When we reach the center point, we flip the edge's increment direction... instead of left_edge-- it becomes left_edge++, and mirror for the right edge.

 

Essentially we do a small number of checks on each scanline, shifting the edges outwards (for the top half of the circle) and inwards (for the lower half) by one pixel at a time, and determining if we are outside/inside the radius^2.  The lower half will be CLEARING mask bits, and the upper half SETTING the bits.  The left edge is bounded from 0..Cx and the right from Cx..39 inclusive.

 

Each scanline has a few operations, but mostly the mask is correct from the previous scanline. Just need to "trim the edges".

Instead of calculating the full X^2 + Y^2 on each line, we know that Y^2 only changes when you change to a new line, and X^2 can be done with a delta.  That is,   X^2 - (X-1)^2 = X^2 - (X^2 - 2X + 1) = 2X + 1 difference in each iteration, so no multiply required, just a shift and add. Same for Y delta, done once on each line. Pls ignore basic error in the maths, it's the principle I'm describing that's important  
 

This algorithm should allow any size circle with a center point anywhere on or off the screen.  I'll try implementing it when I have some free procrastination time.

 

 

 

 

 

 

 

 

 

 

 

 

 

 

 

 

 

 

[+Andrew Davie]

Well, that worked nicely...

 

 

circleFadeDemo.bin

[+Karl G]

11 minutes ago, Andrew Davie said:

Well, that worked nicely...

It does indeed. I would also be curious to see the one that you say is buggy, but looked cool anyway. ?

[+Andrew Davie]

1 hour ago, Karl G said:

It does indeed.
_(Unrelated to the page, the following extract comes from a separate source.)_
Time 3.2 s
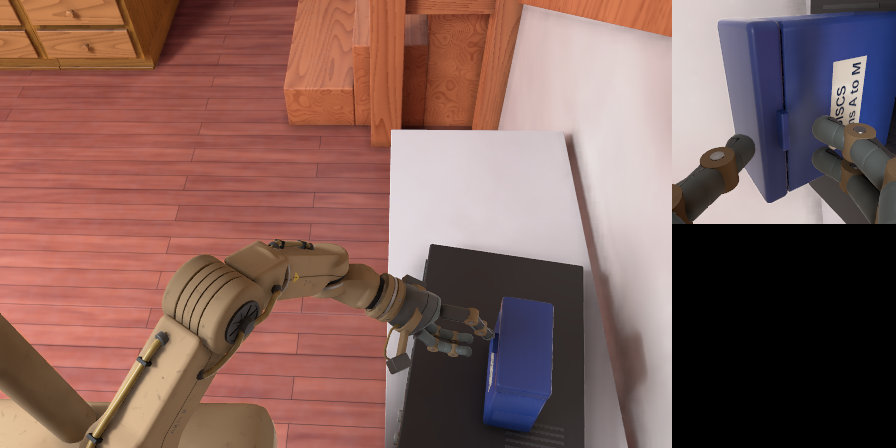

I would also be curious to see the one that you say is buggy, but looked cool anyway. ?

I didn't have a demo version but have re-implemented the buggy one... just for you....

 

 

[+Karl G]

That is indeed also a pretty cool effect  

[+fdr4prez]

Yeah, the buggy one is a nice transition for cut-scenes 

[Omegamatrix]

I love the circle demo Andrew. Well done!

[stepho]

Both look good.

 

I suspect the buggy version is due to round off errors due to the trig functions not being evenly spaced.
Eg, sin(1)-sin(0) is a lot larger than sin(90)-sin(89)                   where 90 degrees is a right angle, not radians.

 

I worked through the original algorithm and the maths is fine - assuming infinite precision.

 

I tried to think of other variations but none were as fast (theoretically) as yours.